- EWC Community
Adapted Ballroom Competition Will Be the First of Many, Dancers Say

By: Amanda Yang
Last Saturday, in the U.S, Dance Mobility held a ballroom competition, but not just a normal ballroom competition. This competition for people who use a wheelchair or prosthetic limbs brought in dozens of people from all over the country to take part in the first adjusted ballroom competition.
Cheryl Angelelli, a Paralympic (which is a major physical event for people with disabilities) medalist and quadriplegic, meaning paralyzed in all four limbs, and Evan Mountain, the co-owner of the Fred Astaire Dance Studio in Michigan, are the co-founders of Dance Mobility. The program, created in 2015, is supported by the Rehabilitation Institute of Michigan's foundation and gives out free monthly wheelchair ballroom group lessons that are taught by professionals.
"Representation matters, to be seen matters, to go into a room and see people that look like you is important," Angelelli said.

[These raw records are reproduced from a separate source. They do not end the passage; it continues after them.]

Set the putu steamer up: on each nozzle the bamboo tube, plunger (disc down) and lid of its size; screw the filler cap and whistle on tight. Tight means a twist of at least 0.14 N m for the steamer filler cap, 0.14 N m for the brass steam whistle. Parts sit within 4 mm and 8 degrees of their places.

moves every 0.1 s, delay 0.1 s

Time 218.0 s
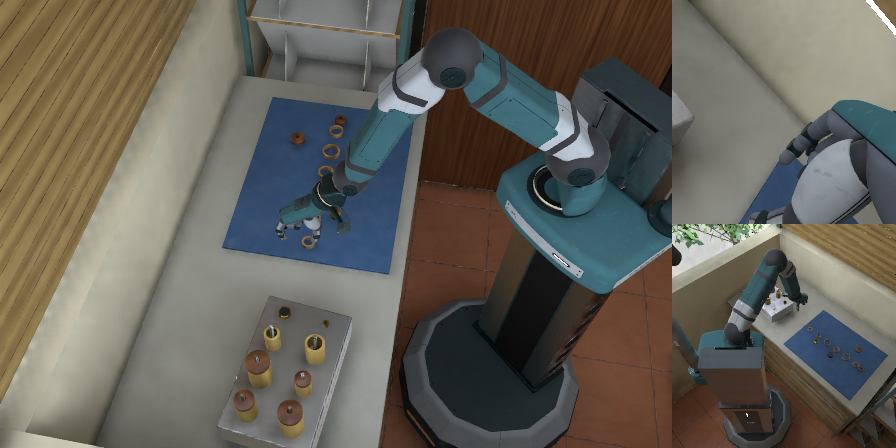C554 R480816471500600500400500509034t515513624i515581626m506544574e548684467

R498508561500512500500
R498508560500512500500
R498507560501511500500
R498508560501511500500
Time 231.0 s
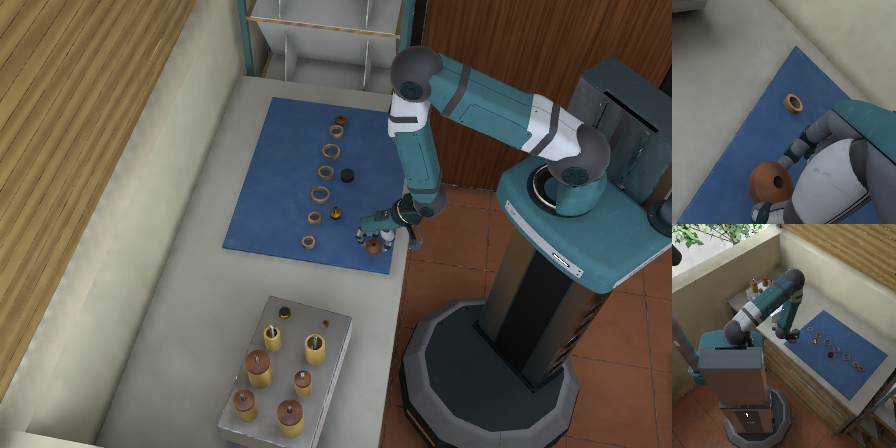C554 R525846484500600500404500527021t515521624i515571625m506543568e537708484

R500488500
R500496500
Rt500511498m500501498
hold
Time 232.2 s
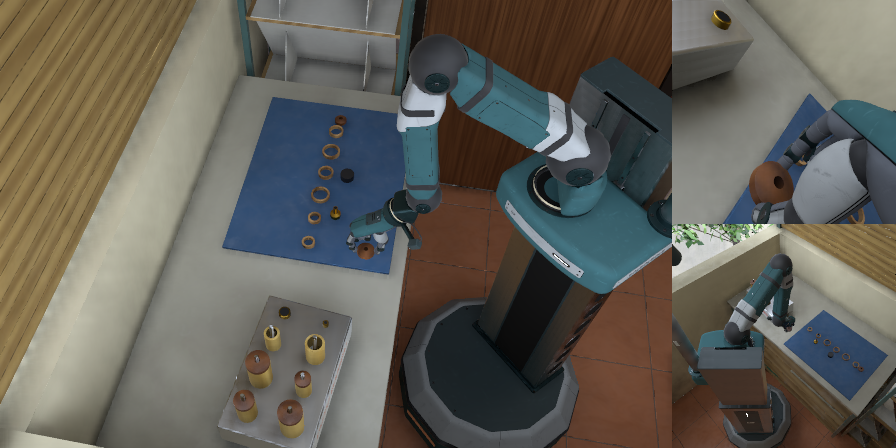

Angelelli, a wheelchair ballroom dancer with a competitive spirit and a natural athletic ability, ranked seventh in the world for ballroom dancing in 2017. However, access and finances become an impassable wall to many, as most competitions take place overseas. Angelelli felt very firmly that she had to bring these kinds of special occasions to dancers in the United States. Both she and her partner, Tamerlan Gadirove, have competed nationally and internationally at the Para Dance Sport competition.
Eve Dahl, 14 years old, thought that the chance to join in a competition with other people in wheelchairs was definitely worth a 7-hour drive from Wisconsin she had to persist with her dancing partner, Ernie Olivas, her family, Deborah and Lance, and their Great Dane service dog, Finn.
Dahl has Osteogenesis imperfecta, also known as brittle bone disease. This is a group of genetic disorders that make the victim’s bones break easily. But this disease hasn’t stopped her from doing what she loves, pursuing lyrical dancing since she was five. Lately, during the last three years, she has also taken up ballroom dancing as a challenge.
Robin Wooten, 52 years old, wiped her tears away as she saw a recently married couple ballroom dancing in their wedding outfits on Saturday. In Wooten's late 40s, she was diagnosed with Multiple Sclerosis, a disease that disabled her spinal cord. Before that happened, she used to dance for years with her friends and taught her own son how to dance. She says that her friends will dance with her, even though she can no longer stand up, but she now sees that ballroom dancing can be done competitively. "It's amazing," she said, choking back tears.
Wooten says she dreams that when the time comes, she will dance at her son’s wedding.